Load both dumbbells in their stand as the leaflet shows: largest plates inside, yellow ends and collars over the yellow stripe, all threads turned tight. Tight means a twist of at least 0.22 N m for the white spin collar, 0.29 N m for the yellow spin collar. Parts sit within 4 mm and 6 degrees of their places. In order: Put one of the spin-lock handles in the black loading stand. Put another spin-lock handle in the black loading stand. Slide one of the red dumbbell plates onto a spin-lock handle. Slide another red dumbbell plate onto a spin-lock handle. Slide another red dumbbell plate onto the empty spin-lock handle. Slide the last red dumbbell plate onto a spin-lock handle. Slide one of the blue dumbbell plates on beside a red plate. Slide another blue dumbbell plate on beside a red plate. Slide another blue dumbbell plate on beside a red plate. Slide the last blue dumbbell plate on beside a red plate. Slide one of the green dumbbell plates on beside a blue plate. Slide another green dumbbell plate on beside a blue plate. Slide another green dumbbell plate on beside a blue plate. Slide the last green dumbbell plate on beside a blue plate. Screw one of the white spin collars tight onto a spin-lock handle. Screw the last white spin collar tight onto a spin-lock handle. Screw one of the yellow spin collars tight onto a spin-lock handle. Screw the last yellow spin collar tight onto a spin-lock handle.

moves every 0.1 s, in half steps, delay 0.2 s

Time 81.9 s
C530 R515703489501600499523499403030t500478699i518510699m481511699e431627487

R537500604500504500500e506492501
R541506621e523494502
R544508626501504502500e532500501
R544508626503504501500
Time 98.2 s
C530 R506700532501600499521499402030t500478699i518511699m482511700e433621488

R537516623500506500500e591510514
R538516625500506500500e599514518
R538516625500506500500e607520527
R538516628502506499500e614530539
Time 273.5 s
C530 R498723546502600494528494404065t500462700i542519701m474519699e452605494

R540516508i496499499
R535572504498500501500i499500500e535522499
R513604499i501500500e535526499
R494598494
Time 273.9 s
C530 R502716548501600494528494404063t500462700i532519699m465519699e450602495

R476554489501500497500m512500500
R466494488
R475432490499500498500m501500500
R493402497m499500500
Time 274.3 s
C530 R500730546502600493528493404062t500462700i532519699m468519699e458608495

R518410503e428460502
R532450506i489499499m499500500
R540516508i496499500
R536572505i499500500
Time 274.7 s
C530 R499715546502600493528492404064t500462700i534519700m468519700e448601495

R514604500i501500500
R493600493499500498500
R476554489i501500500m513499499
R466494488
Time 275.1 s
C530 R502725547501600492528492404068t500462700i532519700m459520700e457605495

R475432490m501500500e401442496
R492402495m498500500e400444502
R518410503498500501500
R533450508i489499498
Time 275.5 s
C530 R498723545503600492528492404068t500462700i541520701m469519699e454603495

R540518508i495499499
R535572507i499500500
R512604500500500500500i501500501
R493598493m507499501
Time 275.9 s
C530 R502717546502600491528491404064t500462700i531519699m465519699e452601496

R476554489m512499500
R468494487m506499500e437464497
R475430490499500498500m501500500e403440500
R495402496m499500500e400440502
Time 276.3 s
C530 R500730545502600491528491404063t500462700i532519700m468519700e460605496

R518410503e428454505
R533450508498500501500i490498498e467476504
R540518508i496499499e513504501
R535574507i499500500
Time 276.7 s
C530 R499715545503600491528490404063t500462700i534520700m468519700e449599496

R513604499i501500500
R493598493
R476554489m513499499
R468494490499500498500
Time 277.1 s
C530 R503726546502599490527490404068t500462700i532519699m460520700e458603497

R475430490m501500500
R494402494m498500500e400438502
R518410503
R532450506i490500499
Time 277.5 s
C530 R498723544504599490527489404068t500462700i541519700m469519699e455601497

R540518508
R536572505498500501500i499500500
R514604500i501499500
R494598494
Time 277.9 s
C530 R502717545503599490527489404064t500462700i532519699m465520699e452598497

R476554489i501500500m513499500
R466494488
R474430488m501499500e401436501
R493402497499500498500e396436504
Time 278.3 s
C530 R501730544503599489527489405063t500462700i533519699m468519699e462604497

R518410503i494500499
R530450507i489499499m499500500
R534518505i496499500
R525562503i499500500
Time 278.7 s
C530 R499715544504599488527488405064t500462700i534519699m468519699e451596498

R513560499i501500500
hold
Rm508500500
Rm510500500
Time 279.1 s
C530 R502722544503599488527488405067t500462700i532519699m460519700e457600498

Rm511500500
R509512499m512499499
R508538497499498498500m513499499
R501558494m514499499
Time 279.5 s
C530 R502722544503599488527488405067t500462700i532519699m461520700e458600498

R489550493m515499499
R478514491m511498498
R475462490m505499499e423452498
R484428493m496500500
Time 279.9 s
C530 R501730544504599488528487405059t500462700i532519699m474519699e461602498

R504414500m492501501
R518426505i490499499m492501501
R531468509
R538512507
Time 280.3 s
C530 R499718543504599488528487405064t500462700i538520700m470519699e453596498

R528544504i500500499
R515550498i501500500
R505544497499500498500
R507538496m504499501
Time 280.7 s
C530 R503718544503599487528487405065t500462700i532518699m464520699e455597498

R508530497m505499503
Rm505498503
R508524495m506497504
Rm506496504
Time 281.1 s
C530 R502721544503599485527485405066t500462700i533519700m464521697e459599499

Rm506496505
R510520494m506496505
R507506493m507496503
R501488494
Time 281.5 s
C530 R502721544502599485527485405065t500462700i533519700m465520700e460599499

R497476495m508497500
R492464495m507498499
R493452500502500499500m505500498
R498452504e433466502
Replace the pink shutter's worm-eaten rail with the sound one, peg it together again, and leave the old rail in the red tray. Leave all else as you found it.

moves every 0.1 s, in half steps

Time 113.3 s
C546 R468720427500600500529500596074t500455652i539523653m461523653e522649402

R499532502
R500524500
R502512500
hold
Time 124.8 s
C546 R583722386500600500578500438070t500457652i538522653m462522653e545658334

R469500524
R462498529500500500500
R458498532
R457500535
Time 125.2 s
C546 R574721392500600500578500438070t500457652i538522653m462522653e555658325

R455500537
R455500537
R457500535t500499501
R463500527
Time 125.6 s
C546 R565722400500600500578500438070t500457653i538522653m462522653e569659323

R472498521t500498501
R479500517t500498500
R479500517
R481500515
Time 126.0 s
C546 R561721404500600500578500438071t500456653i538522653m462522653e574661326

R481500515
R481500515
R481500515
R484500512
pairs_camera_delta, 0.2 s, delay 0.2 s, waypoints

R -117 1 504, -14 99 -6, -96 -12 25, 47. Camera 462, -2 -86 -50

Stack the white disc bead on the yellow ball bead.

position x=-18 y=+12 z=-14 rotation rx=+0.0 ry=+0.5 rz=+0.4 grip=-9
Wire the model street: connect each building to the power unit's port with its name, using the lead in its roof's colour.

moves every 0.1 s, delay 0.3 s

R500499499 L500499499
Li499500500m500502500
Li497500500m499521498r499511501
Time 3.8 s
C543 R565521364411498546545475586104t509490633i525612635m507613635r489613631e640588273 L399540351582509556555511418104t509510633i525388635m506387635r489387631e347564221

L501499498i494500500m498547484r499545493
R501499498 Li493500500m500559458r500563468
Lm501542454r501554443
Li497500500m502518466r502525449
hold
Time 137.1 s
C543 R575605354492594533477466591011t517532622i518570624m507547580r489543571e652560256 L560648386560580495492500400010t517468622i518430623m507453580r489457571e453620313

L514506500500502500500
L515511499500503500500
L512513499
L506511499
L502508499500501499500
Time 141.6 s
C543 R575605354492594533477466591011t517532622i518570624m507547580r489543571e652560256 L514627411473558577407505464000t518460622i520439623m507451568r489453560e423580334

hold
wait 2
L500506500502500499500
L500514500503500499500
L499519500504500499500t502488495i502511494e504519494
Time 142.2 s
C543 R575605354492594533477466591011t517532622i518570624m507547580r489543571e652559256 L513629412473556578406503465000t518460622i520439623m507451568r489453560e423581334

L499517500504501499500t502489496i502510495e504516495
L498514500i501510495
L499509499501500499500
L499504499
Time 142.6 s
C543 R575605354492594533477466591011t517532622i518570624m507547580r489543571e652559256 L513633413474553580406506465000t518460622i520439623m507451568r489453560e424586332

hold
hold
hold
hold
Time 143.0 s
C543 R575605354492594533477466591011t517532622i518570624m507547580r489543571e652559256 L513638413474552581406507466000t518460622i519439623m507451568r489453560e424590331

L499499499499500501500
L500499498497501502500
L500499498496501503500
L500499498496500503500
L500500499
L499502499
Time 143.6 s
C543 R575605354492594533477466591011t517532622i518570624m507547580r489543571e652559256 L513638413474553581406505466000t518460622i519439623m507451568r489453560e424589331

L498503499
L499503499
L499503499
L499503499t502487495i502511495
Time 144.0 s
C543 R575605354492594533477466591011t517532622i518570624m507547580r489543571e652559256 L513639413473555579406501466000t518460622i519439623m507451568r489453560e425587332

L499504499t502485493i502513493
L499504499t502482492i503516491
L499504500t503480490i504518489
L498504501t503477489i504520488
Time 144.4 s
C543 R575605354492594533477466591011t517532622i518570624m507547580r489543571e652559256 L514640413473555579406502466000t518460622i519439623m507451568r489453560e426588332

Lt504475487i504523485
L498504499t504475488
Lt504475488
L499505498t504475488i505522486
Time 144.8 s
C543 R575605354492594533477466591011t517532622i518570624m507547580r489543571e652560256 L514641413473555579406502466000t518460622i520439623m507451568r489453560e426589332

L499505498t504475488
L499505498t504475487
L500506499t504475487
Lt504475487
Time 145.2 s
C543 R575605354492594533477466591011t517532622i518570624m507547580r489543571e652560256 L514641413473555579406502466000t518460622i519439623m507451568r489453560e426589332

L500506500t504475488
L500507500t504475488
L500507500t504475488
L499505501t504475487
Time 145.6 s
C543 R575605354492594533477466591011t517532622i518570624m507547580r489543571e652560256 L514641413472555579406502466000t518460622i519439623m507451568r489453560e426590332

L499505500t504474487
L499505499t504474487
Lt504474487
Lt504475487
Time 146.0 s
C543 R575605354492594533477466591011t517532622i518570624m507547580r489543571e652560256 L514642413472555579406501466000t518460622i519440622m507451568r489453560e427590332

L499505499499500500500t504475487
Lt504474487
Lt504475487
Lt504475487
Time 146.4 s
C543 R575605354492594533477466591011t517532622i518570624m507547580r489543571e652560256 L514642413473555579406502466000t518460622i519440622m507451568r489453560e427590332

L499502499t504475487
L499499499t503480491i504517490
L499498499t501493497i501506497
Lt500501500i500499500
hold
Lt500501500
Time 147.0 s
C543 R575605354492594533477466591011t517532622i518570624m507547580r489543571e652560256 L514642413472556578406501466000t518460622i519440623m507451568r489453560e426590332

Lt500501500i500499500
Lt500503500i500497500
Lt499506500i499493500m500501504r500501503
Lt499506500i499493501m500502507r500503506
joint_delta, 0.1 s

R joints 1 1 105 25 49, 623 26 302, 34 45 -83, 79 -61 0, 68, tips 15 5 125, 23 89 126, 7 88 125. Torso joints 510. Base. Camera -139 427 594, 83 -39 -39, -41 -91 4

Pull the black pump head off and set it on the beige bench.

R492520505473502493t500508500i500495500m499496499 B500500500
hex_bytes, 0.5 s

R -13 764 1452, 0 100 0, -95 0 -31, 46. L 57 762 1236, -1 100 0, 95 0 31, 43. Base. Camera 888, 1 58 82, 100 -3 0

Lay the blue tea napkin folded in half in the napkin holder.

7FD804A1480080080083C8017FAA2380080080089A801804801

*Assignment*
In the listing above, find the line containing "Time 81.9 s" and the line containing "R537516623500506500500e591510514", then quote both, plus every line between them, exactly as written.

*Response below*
Time 81.9 s
C530 R515703489501600499523499403030t500478699i518510699m481511699e431627487

R537500604500504500500e506492501
R541506621e523494502
R544508626501504502500e532500501
R544508626503504501500
Time 98.2 s
C530 R506700532501600499521499402030t500478699i518511699m482511700e433621488

R537516623500506500500e591510514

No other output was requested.